Central banker Rimšēvičs: it's all about the Kamchatka fishing trip

Embattled Latvian central bank president Ilmārs Rimšēvičs said June 28 that charges being brought against him for bribe-taking boil down to whether or not be paid for a fishing trip in 2013.

Speaking to LTV's Ivo Leitans outside the office of the Prosecutor General where he had just been presented with the charges against him, Rimšēvičs continued to deny his guilt and expressed astonishment.

"I am accused of having allegedly not paid for my fishing trip to Kamchatka, which seems to me to be close to incredible. And I am accused of suggesting to a commercial bank, that if they did not comply with my, so to speak, requests and orders, I could impede the operation of this bank. I completely denied all these allegations."

However, the bank governor - who has refused to step down from his position ever since allegations first surfaced in February and appears determined to carry on in his role even now - did not state whether he had paid for the fishing trip, which created a storm of its own when a photograph of Rimšēvičs in Kamchatka emerged in a piece by the Associated Press.

That in turn prompted the Latvian Defense Ministry to allege a disinformation campaign was being run against him and Prime Minister Maris Kučinskis to talk about a deliberate provocation. However, backing for the central bank governor from officials now seems to be in shorter supply.

More details of the case against Rimšēvičs and an associate of his, Maris Martinsons were released to the press Friday morning by the Prosecutor General's office at a specially convened press conference.

Special prosecutor Viorika Jirgena told the press that shareholders of now-defunct Trasta komercbanka had reported to the Corruption Prevention and Combating Bureau (KNAB) that in the period from 2010, the Governor of the Bank of Latvia Ilmārs Rimšēvičs had taken bribes from them. The shareholders of Trasta komercbanka claimed they had paid for the now-notorious fishing trip to Kamchatka, but later paid some €250,000 to the president of the central bank in several installments. In total they alleged that a bribe of €500,000 had been arranged but when the bank hit the skids, the other half was not paid.

Jirgena pointed out that the charges are currently related to two episodes that took place in 2010 and 2013. Rimšēvičs, as President of the central bank, was informed about the decisions of the Financial and Capital Market Commission (FKTK) regarding Trasta komercbanka in accordance with his post, and it is alleged that he overstepped the mark in his responses to that information, bringing FKTK's independence of action in doubt and resulting in decisions favorable to the bank. 

The prosecutor confirmed that part of the evidence rests on audio recordings, though she did not say why such recording had been made nor why no case had been brought at the time of the alleged incidents if law enforcement agencies were aware of what was going on.
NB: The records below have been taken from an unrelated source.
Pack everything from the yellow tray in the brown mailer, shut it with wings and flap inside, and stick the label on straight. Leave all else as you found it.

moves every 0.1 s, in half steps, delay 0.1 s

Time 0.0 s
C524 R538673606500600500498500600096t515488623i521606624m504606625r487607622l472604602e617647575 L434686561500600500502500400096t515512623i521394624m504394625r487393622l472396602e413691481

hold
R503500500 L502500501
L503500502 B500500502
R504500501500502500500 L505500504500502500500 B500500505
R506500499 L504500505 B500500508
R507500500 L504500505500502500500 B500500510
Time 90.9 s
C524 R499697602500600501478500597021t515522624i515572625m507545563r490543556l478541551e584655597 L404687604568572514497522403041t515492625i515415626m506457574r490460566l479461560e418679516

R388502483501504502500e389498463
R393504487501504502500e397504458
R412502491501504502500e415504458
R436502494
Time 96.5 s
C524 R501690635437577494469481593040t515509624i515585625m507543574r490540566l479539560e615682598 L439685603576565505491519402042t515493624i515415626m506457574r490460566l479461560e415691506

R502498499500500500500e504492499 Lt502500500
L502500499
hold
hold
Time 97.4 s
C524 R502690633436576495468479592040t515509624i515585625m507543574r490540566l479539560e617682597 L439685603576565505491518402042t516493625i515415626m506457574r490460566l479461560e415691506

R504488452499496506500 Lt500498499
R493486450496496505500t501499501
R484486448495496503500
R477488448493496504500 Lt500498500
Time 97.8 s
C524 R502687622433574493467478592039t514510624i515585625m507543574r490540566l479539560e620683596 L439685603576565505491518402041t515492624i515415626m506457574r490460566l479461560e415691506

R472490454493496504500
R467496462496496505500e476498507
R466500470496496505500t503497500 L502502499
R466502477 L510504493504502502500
However, she reminded the press that the proof of guilt or otherwise will be decided in court, while being reluctant to say how long the legal process might take, other than to state that the pre-trial investigation would take "several months" and that the case might reach the courts by the end of the year.

No press questions were taken.

If found guilty of the charges, Rimšēvičs and Martinsons could face up to 11 years in prison.